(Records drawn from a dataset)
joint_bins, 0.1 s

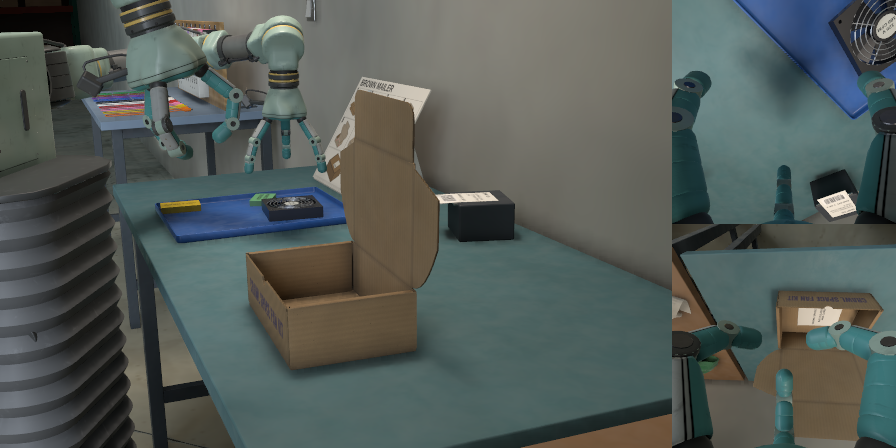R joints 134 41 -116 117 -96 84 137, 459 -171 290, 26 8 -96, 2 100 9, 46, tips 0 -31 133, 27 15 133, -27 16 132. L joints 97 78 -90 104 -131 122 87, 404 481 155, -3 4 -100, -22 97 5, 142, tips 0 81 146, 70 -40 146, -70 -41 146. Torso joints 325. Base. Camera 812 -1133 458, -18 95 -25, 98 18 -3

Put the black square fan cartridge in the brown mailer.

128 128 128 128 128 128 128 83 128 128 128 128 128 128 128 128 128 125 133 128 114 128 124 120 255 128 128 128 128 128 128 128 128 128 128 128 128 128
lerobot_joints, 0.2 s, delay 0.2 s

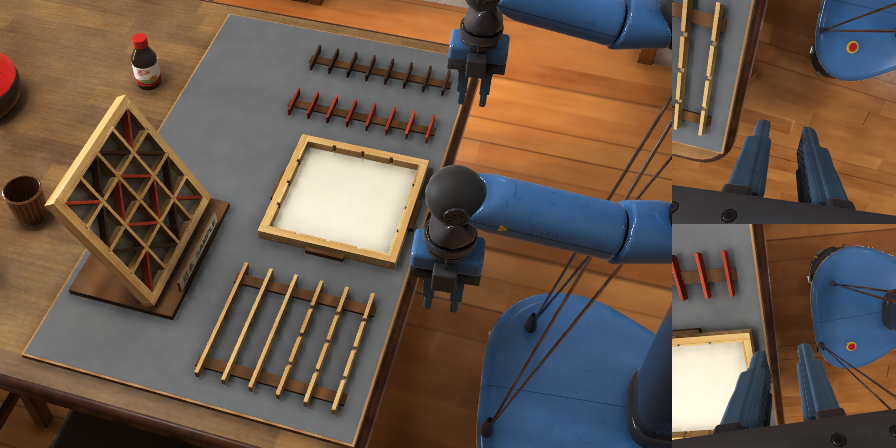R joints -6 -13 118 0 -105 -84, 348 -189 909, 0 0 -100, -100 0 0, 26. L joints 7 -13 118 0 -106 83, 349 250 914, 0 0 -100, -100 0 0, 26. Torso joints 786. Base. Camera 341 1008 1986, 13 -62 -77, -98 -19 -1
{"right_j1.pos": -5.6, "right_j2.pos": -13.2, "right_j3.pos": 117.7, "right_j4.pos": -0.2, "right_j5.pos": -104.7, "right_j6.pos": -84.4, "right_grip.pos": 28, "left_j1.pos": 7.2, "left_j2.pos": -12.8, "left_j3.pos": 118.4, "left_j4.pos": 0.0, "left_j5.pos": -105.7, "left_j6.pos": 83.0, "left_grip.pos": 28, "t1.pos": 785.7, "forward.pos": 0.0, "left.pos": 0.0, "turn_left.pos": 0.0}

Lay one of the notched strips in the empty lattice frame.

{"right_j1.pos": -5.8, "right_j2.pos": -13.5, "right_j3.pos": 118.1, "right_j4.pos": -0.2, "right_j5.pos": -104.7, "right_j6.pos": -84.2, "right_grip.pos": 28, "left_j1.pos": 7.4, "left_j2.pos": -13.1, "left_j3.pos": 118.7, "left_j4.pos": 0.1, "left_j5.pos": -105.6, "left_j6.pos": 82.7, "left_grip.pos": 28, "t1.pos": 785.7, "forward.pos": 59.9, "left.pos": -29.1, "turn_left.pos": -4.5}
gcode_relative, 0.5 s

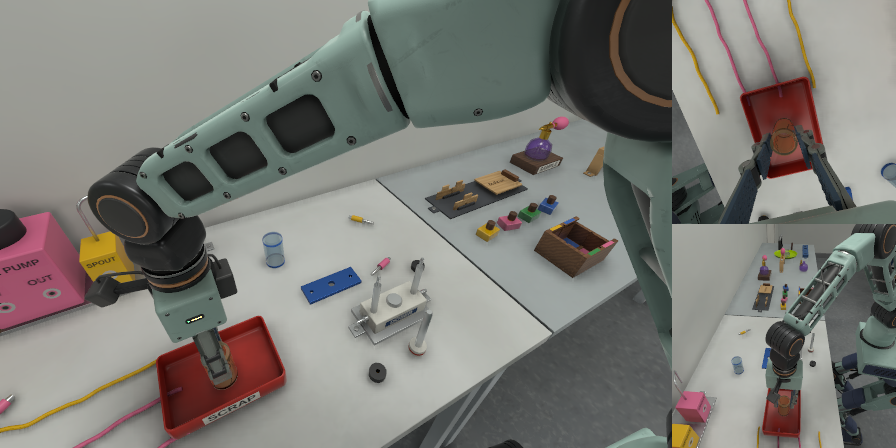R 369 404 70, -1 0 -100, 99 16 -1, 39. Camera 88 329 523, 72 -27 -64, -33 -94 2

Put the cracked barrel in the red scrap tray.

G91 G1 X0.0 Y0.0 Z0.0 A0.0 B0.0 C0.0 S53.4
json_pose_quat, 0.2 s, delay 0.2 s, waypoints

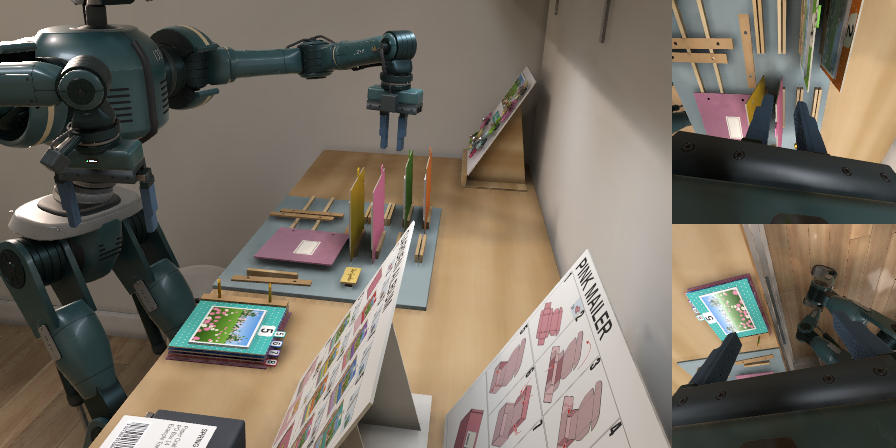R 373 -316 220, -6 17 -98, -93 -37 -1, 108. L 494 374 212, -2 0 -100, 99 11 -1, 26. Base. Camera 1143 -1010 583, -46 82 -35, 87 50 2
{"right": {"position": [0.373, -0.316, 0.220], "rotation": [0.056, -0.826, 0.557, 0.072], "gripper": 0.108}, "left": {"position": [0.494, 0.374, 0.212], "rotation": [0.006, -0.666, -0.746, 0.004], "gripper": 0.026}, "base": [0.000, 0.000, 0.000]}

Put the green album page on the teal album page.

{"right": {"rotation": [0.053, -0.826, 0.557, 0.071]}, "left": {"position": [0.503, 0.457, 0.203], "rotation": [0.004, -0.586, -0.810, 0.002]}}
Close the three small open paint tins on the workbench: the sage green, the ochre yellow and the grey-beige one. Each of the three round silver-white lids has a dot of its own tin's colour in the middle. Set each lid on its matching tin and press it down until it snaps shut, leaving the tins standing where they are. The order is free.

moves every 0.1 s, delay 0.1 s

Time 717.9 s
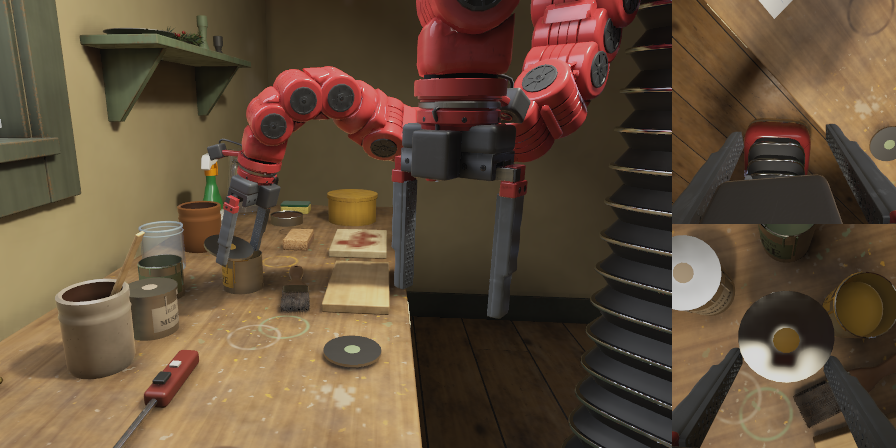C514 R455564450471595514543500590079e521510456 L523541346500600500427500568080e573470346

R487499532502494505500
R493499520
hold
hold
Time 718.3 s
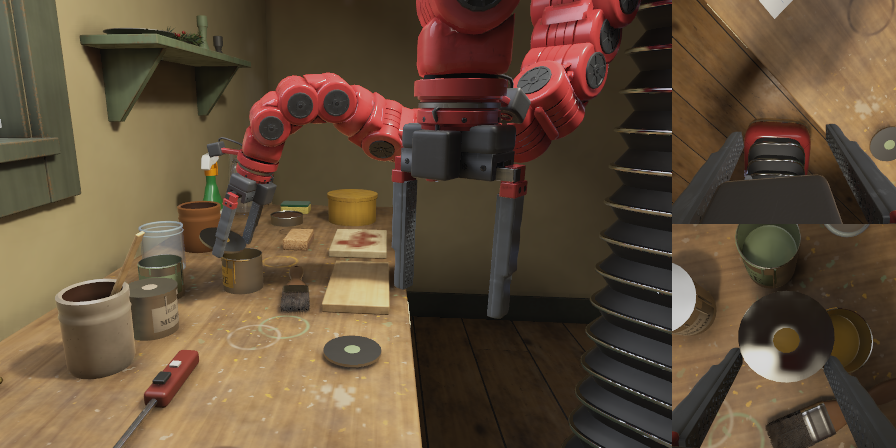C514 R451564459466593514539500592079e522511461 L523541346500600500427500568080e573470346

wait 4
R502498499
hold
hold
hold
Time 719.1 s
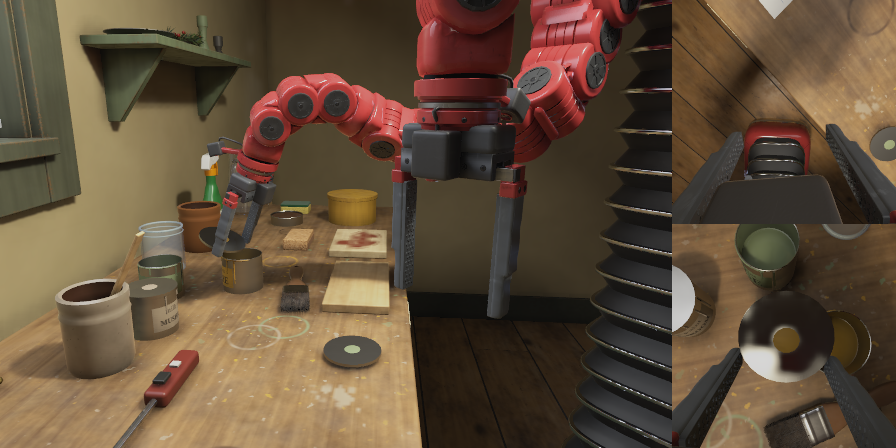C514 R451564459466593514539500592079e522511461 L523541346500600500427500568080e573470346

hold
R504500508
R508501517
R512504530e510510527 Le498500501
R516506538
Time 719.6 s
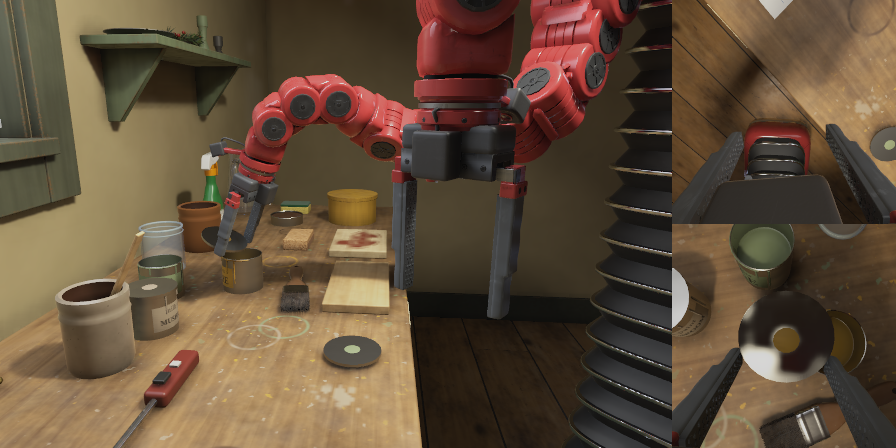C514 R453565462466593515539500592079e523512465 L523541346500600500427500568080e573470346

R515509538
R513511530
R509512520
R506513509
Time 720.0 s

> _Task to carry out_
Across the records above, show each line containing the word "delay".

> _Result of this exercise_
lerobot_joints, 0.2 s, delay 0.2 s
json_pose_quat, 0.2 s, delay 0.2 s, waypoints
moves every 0.1 s, delay 0.1 s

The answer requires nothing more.